«Но вообразите ж несказанную мою радость при получении чрез одного приятеля того „Объявления“, чрез которое возвещаете вы скорое ваше разрешение от подобного моему бремени! Всего более порадовало меня то, что вы приглашаете нашу собратию присылать к вам плоды их невоздержанности, обещав стараться о них, как о собственных ваших детях. Теперь остается у меня одно сомнение: вы, наблюдая правила благоразумных благотворителей, предписываете пределы вашим благодеяниям, ограничивая оныя исключением некоторого рода присылаемых к вам младенцов, как то: „теологических, мистических, слишком ученых, педантических и сухих“. Я совершенно с вами согласен, и как не повиноваться вашим мнениям, ибо видна птица по полету — что таковыя сочинения не должны быть терпимы в благоучрежденном государстве; но, признаюсь откровенно, я не разумею истинного значения сих названий, и для того, чтоб не прогневать вас, моего государя, присылкою чего-либо противного вашим намерениям, прошу дать мне истое и ясное понятие о сих употребляемых вами заглавиях. Впрочем, получа от вас ответ, не умедлю отправлением моих произведений, которыми, без великого самолюбия сказать, я обилую. В ожидании же пребуду государя моего усердный сотрудник
Это сочинение Кутузов отослал H. Н. Трубецкому с такой припиской: «Я написал, было письмо от неизвестного человека к журналисту, но боюсь, не едко ли оно, и для того сообщаю вам оное. Поступите с ним, как вам угодно».
По правде говоря, «едким» в этой сатире является только подпись «Попугай Обезьянин». Напечатана эта сатира нигде не была, но в кругу московских масонов читалась. Безусловно, она была известна и Карамзину, однако о его реакции на нее ничего не известно.

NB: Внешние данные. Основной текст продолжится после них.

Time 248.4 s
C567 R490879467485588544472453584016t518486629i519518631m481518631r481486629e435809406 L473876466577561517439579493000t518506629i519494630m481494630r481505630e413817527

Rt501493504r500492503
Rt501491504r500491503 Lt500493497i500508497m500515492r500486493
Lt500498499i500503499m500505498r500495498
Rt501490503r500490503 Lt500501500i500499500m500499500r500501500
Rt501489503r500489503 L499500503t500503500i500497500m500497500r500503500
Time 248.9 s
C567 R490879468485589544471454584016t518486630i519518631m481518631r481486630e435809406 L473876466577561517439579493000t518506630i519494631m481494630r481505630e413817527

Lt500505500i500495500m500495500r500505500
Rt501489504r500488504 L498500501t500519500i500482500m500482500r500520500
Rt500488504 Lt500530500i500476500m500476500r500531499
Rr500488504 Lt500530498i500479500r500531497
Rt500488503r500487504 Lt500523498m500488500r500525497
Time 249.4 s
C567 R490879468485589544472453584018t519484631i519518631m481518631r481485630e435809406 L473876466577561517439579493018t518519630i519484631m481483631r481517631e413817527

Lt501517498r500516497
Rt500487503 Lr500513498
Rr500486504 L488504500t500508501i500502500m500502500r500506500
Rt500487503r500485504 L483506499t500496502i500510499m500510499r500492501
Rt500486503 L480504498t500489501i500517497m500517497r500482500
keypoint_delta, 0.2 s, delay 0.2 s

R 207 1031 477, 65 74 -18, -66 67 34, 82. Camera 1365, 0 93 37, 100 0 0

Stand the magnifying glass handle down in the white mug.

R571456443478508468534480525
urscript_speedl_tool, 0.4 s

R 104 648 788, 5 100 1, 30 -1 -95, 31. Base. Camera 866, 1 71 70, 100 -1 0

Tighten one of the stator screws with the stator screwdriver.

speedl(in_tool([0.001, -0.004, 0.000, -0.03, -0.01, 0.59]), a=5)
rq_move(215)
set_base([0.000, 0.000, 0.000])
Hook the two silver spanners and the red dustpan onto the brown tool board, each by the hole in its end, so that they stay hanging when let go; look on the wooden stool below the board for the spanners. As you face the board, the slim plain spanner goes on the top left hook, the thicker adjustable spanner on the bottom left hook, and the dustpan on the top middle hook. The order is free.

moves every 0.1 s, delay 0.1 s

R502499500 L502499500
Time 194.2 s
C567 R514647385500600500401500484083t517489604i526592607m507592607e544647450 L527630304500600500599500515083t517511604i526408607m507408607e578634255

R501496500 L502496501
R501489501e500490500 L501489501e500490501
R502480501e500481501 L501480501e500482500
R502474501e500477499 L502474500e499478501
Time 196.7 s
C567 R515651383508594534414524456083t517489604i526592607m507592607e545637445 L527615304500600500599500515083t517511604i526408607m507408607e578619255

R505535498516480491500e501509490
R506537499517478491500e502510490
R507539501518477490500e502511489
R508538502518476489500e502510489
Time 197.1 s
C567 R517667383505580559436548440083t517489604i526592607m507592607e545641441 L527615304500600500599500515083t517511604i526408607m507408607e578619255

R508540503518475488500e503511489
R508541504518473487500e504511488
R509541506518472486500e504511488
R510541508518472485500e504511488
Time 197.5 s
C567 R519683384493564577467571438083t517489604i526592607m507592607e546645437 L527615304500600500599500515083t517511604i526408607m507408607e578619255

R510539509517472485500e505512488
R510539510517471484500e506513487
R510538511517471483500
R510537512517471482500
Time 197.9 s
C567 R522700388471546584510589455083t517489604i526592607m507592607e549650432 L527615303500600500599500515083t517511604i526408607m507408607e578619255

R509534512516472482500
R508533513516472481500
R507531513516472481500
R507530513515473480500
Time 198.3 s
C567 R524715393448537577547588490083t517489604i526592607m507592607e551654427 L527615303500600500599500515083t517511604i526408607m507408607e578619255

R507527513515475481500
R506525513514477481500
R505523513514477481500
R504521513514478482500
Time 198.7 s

«Тихая жизнь» в мире с натурою, тихое наслаждение изящным — та мечта, о которой Карамзин говорил Виланду, совсем не получалась. Он и дома — а жил он у Плещеевых на Тверской улице в приходе церкви Василия Кессарийского — не имел покоя. Письмо Настасьи Ивановны Кутузову, написанное втайне от Карамзина («Он не знает и того, что я к Вам пишу»), говорит об этом: «Вы спрашиваете меня о Рамзее, — он все грустит; живет он теперь у нас, говорит, что оттого невесел, что болен… Вы себе представить не можете, сколько мне больно видеть его в таком состоянии. Нечего Вам сказывать, сколько я его люблю; дружба моя чистосердечна к нему и ничем истребиться не может, ниже самой его холодностью, которую он мне показывает… Я всегда была против разлуки, а теперь, по возвращении милого моего Рамзея, более ее ненавижу. Лучшее его удовольствие было, как Вы сами знаете, быть со мною, он читал у меня в комнате, рассуждал со мною, хотя часто мы с ним спорили, писал у меня; одним словом, я была или думала быть его лучшим другом… Но горько мне сие думать; однако не могу Вам не сказать: я почти теперь ясно вижу, что дружба моя ему в тягость. Вообразите себе: живши у нас, я его только вижу за обедом, за которым он морщится на кого ни есть. Когда я ему стану говорить, то он ссылается на болезнь свою, старается как можно скорее от меня уйти; мне столько это горестно, что я Вам описать не в силах. Желала бы перестать любить его, но кто же его любить будет?»
1 января 1791 года вышел, как было обещано, первый номер «Московского журнала». Московские подписчики могли с этого дня получать его в Университетской книжной лавке на Тверской, номера для иногородних были сданы на почту.
Первый номер «Московского журнала» — веха в жизни Карамзина, такая же важная, какой будет его решение писать «Историю государства Российского». Но «Московский журнал» — веха и в русской журналистике, и в истории русской литературы.